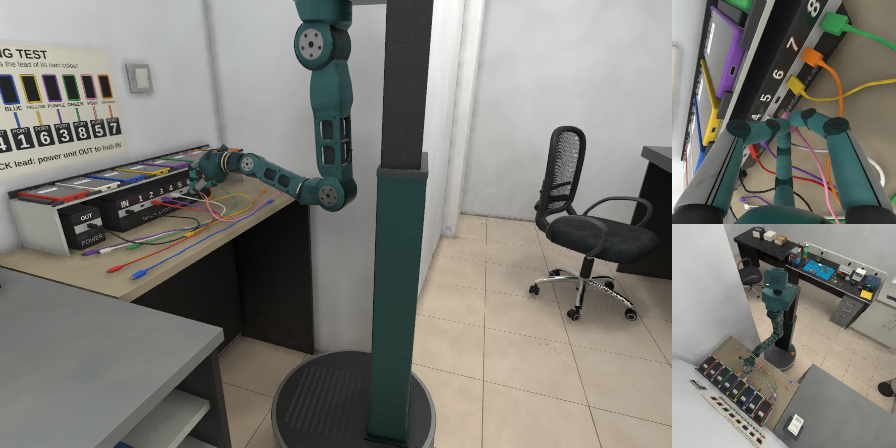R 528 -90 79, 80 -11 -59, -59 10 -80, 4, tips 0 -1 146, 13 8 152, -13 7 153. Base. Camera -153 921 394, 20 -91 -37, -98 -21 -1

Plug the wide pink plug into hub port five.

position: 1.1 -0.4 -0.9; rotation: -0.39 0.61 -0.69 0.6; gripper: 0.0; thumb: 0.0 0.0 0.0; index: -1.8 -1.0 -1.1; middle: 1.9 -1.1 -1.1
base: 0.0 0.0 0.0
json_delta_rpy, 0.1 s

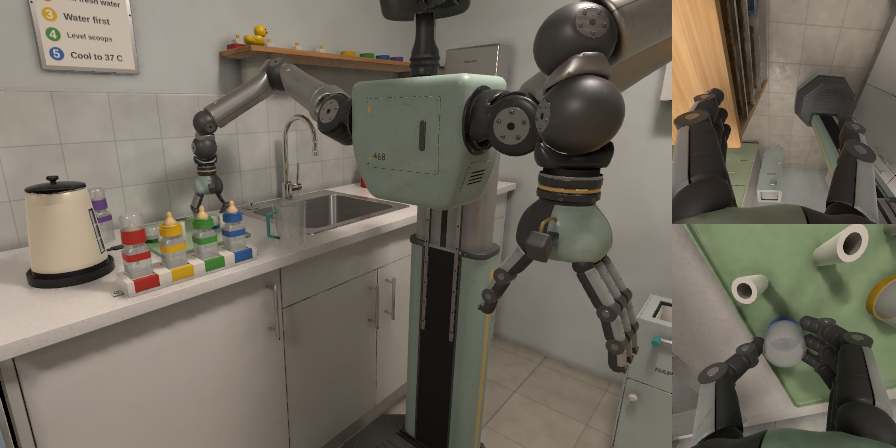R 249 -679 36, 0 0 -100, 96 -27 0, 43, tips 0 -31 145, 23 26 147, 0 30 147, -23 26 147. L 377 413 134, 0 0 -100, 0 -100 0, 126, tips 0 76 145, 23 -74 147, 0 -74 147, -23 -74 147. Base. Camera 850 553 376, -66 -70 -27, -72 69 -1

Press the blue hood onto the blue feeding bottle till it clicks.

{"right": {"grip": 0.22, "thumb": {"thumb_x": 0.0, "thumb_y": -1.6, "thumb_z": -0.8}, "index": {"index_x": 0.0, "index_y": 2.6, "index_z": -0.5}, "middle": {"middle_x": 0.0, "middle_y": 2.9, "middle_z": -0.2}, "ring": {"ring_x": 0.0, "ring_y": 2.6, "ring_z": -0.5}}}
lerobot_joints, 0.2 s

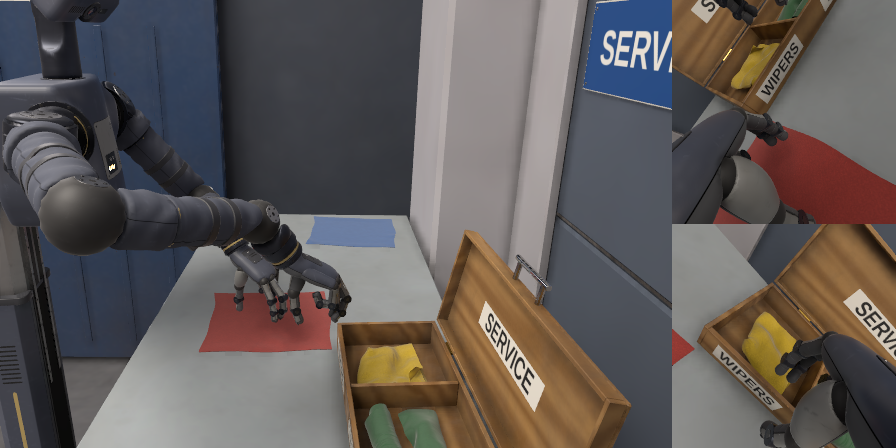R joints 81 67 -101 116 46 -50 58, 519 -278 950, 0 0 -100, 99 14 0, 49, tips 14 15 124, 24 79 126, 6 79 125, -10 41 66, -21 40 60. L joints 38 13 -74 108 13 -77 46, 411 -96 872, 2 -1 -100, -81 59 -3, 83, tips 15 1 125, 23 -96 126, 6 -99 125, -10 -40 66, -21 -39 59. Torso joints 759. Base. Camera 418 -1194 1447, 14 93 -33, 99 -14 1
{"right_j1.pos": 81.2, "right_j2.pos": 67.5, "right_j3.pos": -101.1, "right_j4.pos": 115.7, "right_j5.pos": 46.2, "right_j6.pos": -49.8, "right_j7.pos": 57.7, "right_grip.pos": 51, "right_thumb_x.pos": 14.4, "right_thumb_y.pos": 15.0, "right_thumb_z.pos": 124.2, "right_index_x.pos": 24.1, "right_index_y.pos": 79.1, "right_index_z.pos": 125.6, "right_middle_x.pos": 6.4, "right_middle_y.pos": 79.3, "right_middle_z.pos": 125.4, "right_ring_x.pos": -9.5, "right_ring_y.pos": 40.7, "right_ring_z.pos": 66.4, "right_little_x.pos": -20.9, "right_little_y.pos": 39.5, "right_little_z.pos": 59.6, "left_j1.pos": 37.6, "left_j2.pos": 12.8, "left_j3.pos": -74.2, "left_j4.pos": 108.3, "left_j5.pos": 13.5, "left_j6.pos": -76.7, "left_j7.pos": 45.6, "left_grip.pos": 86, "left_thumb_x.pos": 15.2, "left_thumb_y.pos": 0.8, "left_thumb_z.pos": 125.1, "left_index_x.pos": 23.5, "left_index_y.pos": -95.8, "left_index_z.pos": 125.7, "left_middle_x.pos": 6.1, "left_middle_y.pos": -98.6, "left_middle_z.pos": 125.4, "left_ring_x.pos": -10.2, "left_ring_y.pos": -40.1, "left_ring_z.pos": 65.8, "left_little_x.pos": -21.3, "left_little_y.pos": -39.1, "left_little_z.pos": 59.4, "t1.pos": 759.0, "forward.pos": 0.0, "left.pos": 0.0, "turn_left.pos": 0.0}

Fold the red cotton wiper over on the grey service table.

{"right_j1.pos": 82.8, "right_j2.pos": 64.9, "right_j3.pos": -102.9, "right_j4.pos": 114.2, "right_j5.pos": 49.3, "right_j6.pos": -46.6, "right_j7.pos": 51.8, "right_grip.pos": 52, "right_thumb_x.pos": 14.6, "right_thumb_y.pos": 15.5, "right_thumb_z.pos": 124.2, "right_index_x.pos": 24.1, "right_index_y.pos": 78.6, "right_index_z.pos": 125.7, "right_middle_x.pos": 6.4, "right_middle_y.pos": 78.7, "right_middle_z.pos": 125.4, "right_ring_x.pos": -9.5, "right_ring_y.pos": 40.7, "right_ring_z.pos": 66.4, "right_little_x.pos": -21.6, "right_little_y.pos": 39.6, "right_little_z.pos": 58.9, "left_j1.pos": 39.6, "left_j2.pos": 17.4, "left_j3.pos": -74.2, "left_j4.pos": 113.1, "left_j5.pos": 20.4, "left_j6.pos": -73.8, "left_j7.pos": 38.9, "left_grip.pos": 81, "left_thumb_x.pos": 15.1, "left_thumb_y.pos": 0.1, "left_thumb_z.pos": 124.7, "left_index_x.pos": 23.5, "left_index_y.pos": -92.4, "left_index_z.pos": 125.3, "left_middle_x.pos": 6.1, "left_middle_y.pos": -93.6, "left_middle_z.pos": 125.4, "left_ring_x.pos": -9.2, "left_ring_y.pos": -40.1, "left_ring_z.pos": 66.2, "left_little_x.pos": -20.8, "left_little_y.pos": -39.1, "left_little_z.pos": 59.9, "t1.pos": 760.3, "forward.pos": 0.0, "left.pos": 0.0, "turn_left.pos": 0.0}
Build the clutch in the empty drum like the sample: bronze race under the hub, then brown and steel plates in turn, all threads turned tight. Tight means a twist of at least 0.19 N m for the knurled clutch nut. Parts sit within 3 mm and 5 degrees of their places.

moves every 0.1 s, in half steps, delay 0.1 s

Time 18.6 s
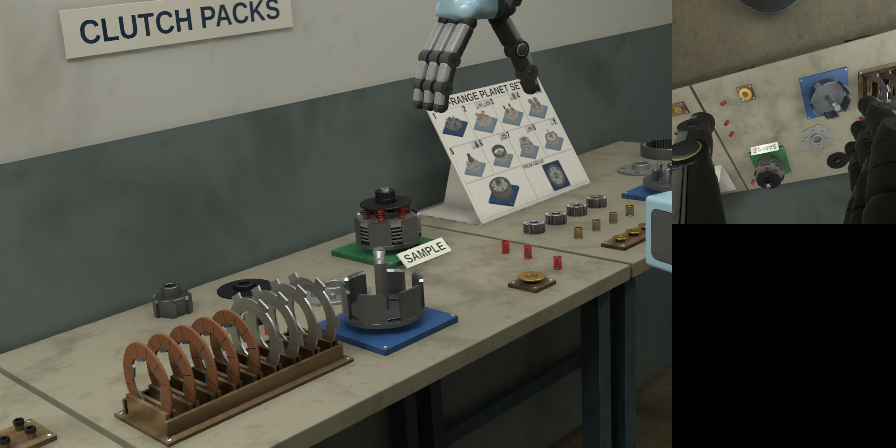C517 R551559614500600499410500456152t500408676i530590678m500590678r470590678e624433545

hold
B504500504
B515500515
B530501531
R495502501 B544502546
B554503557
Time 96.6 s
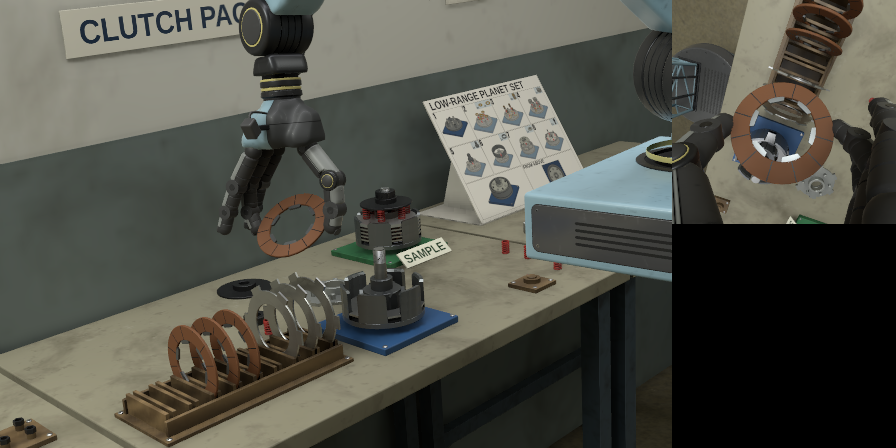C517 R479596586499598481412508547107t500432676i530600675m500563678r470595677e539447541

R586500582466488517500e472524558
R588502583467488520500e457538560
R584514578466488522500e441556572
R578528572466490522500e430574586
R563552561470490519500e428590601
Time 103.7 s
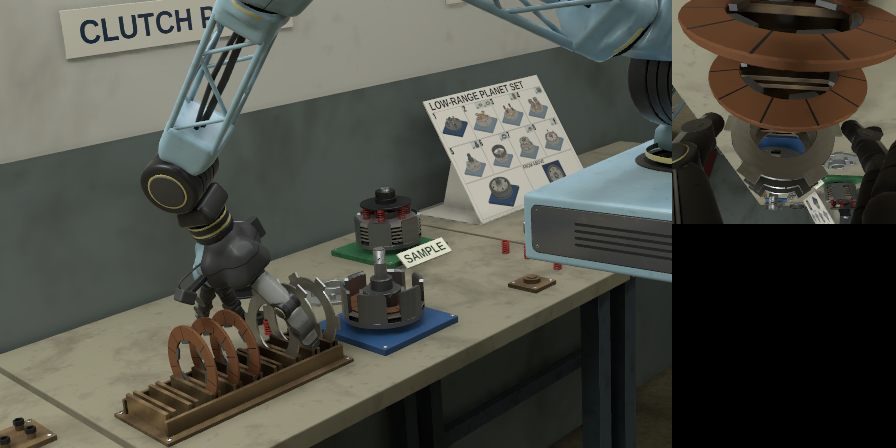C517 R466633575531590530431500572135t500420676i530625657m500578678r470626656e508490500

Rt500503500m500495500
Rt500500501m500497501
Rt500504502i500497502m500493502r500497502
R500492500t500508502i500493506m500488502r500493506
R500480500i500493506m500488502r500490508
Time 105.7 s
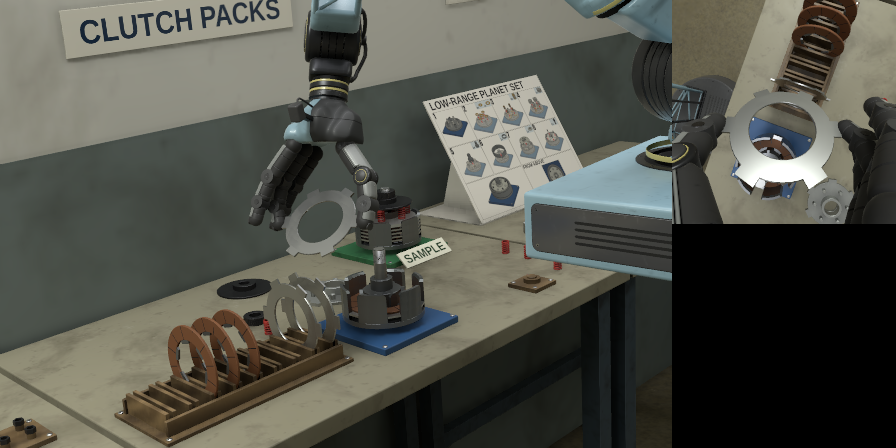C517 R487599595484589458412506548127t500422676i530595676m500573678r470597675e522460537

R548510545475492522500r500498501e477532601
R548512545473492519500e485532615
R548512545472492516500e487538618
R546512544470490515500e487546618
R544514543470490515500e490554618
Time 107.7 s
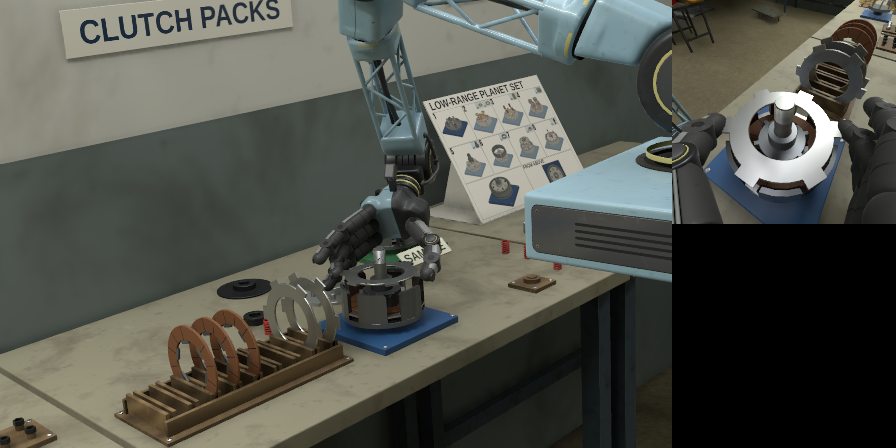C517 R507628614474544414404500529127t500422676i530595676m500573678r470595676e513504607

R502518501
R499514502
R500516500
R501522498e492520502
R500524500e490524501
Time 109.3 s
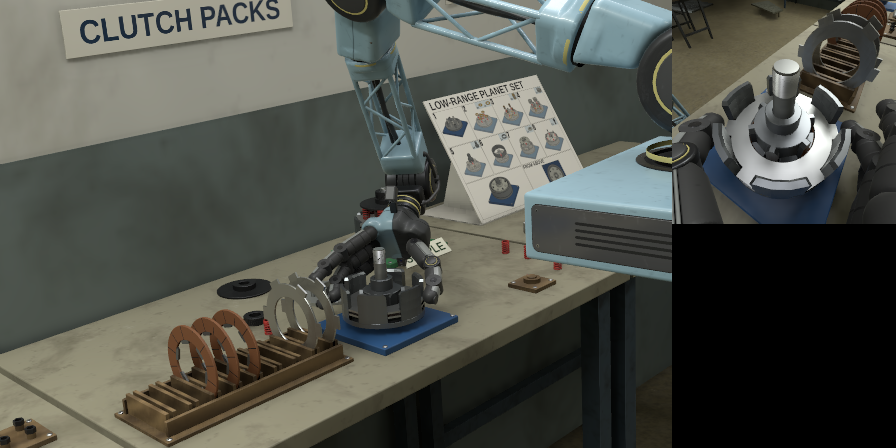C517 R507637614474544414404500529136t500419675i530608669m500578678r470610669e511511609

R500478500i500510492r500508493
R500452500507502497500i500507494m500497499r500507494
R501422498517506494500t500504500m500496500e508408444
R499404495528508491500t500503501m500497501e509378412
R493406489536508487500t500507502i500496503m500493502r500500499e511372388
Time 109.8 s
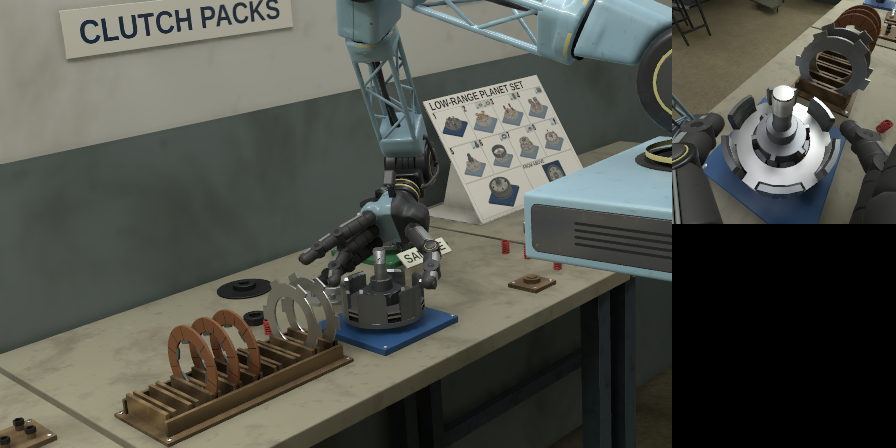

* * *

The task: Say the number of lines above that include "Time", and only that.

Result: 7